>e is an irrational number or non-repeating decimal like pi. It is used
>as the base number in natural logarithms. Brad first suggested the use
>of a base-10 common logarithm. Dan Davies then suggested that Brad use
>a natural logarithm because logically the area under the slope of the
>curve would be getting smaller the farther you got from the xy axis
>point of origin. That's what I took out of this discussion.
>
>Not a phd,
>
>Tom Lehman
Sadly, I didn't mean anything so clever. Among finance/econ geeks, E is also the "expectation" operator. So E(0) in this context is "Expectation at time 0". Brad said that life expectancy at birth was the least worst measure. I objected that E(0) wasn't equal to E(0)(E(10)) "expectation at time 0 of expectation at time 10". Usually, this would be equal to E(0) - after all, there's something funny about expecting your expectation to change, which is where the reference to "law of iterated expectations" came in.
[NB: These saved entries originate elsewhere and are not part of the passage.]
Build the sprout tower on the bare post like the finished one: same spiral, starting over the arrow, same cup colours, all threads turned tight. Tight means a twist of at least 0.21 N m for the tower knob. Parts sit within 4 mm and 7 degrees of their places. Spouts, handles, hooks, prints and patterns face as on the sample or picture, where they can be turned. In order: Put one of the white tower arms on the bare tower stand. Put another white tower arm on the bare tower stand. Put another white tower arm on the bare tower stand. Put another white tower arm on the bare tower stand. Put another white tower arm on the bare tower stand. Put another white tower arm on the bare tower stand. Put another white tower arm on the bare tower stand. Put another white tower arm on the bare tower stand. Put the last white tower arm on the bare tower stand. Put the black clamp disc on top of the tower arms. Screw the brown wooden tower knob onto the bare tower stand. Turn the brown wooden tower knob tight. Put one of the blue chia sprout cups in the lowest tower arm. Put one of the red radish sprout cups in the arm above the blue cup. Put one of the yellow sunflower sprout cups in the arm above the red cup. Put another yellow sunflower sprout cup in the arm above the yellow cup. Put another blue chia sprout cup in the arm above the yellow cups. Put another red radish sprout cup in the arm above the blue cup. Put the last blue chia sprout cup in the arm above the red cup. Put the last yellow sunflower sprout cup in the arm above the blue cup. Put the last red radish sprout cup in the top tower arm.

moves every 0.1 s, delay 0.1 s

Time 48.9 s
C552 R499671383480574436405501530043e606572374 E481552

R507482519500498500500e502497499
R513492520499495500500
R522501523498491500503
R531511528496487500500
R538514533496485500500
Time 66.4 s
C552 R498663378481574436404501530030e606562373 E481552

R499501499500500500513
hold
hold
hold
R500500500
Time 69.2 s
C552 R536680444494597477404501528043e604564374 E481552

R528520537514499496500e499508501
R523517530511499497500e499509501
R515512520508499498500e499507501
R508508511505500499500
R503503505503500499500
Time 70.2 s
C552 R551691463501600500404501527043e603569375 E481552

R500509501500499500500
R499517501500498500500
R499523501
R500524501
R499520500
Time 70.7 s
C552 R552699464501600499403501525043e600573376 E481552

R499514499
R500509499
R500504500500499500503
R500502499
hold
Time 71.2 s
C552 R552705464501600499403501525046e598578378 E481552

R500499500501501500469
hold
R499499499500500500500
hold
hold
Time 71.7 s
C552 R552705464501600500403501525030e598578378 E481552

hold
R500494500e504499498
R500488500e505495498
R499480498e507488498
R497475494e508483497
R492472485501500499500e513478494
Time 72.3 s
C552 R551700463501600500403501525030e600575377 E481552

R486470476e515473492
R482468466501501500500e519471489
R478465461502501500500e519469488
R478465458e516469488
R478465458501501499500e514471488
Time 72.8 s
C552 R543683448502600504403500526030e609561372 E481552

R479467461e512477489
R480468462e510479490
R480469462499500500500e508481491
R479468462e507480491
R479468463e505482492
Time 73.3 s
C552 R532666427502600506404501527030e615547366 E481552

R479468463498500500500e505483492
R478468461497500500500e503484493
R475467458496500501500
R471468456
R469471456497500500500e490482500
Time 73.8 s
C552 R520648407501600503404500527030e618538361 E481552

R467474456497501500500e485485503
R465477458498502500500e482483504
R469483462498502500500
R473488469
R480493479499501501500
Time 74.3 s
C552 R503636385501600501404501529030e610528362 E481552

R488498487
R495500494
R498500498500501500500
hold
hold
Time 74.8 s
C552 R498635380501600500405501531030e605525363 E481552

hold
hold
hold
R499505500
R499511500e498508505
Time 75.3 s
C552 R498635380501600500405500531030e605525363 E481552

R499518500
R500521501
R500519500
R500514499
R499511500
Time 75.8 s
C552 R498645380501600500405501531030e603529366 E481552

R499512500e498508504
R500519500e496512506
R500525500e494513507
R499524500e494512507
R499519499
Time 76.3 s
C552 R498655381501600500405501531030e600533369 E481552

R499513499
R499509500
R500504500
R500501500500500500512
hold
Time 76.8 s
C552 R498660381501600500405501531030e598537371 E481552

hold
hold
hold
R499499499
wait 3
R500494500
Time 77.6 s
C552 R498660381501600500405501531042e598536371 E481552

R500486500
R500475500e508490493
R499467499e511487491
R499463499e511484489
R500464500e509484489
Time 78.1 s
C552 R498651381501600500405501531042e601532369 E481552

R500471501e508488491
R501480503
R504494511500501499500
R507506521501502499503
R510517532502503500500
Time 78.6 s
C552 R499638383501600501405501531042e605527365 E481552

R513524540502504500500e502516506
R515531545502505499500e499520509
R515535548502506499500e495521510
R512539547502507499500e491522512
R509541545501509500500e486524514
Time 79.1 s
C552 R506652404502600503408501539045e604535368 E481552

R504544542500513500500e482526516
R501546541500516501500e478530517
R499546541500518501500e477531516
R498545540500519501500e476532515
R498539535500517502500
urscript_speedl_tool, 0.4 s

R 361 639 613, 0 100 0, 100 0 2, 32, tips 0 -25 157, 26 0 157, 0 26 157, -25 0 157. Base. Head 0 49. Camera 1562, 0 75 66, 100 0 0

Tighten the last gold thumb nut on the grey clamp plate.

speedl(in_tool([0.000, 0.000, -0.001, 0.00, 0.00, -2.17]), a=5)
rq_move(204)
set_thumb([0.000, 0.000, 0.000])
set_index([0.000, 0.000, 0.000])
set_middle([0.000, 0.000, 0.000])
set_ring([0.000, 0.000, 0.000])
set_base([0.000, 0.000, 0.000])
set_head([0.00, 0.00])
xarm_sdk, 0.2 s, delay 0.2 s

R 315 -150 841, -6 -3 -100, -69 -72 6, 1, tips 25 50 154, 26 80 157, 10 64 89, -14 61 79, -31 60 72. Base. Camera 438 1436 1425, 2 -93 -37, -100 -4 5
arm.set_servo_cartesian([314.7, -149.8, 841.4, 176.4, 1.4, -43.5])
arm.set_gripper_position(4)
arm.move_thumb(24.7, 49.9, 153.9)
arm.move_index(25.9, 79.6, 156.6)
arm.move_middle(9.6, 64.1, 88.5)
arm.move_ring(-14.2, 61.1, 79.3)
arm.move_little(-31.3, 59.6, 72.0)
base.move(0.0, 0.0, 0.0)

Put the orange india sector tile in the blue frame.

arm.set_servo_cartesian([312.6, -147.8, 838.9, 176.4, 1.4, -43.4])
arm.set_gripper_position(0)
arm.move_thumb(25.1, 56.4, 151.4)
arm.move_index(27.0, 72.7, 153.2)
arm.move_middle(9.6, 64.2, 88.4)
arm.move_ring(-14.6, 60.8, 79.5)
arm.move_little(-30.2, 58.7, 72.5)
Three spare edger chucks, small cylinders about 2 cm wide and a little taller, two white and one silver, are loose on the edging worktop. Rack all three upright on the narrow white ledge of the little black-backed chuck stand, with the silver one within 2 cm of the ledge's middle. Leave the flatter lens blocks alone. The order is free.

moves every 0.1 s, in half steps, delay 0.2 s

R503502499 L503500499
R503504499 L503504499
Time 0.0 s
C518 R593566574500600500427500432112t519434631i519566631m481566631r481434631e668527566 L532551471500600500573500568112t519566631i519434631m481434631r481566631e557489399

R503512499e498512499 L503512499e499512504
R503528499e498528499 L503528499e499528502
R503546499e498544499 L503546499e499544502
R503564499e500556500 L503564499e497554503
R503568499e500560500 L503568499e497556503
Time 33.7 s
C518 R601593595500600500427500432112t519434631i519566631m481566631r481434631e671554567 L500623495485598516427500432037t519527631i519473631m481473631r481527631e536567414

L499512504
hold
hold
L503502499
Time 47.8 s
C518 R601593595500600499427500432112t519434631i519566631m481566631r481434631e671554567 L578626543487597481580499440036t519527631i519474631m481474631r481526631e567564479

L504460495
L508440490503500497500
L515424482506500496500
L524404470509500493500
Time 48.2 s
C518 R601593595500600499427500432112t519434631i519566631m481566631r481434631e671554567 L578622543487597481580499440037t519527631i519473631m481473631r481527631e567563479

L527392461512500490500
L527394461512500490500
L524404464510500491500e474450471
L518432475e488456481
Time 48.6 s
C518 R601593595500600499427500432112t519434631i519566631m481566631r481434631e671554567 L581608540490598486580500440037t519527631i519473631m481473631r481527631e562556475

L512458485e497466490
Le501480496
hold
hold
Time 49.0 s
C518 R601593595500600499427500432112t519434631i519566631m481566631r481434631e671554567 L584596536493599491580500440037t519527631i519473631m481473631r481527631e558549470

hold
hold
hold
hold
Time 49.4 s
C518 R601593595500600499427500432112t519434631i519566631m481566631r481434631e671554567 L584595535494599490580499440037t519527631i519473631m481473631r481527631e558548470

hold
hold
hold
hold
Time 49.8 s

But when you're talking about life expectancies, you can expect that if you survive until ten, then your expectation of your lifespan will change markedly. I suggested that you should be comparing expectancies on the basis of life expectancy at the most common age for people to die, which, frankly, sounds a lot less silly when you use five-shilling words like "modal"
"I hope that's a bit clearer"
As you can see, the reason why I resort to jargon is that I'm completely unable to express myself in normal English. Brad, who is a proper professor and writes books and everything, has no such excuse.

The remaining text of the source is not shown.